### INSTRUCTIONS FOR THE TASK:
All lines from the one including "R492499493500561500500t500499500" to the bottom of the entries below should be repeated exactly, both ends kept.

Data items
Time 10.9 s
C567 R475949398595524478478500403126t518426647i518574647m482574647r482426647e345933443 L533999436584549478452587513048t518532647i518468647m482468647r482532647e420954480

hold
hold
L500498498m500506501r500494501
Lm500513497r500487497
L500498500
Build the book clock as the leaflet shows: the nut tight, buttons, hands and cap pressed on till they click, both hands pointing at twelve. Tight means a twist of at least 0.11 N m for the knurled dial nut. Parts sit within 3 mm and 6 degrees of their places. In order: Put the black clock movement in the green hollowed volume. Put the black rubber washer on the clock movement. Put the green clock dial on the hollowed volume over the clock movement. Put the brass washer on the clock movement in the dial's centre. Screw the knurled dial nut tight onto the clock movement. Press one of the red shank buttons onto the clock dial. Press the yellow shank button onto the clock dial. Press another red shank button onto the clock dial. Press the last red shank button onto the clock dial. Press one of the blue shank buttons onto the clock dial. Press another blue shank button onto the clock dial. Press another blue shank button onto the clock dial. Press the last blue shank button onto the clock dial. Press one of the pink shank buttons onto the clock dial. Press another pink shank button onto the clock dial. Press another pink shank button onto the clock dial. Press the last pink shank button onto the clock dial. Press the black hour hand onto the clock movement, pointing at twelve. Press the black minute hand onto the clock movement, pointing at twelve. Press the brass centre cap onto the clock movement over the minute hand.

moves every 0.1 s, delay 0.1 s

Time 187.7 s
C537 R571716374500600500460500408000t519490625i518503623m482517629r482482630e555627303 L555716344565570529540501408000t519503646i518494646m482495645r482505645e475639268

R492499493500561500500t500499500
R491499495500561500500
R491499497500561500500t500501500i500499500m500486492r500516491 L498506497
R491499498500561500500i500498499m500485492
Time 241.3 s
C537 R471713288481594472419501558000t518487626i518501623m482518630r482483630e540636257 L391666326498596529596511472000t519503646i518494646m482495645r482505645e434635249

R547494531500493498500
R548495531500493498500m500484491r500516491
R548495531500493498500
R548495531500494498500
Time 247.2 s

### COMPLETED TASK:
R492499493500561500500t500499500
R491499495500561500500
R491499497500561500500t500501500i500499500m500486492r500516491 L498506497
R491499498500561500500i500498499m500485492
Time 241.3 s
C537 R471713288481594472419501558000t518487626i518501623m482518630r482483630e540636257 L391666326498596529596511472000t519503646i518494646m482495645r482505645e434635249

R547494531500493498500
R548495531500493498500m500484491r500516491
R548495531500493498500
R548495531500494498500
Time 247.2 s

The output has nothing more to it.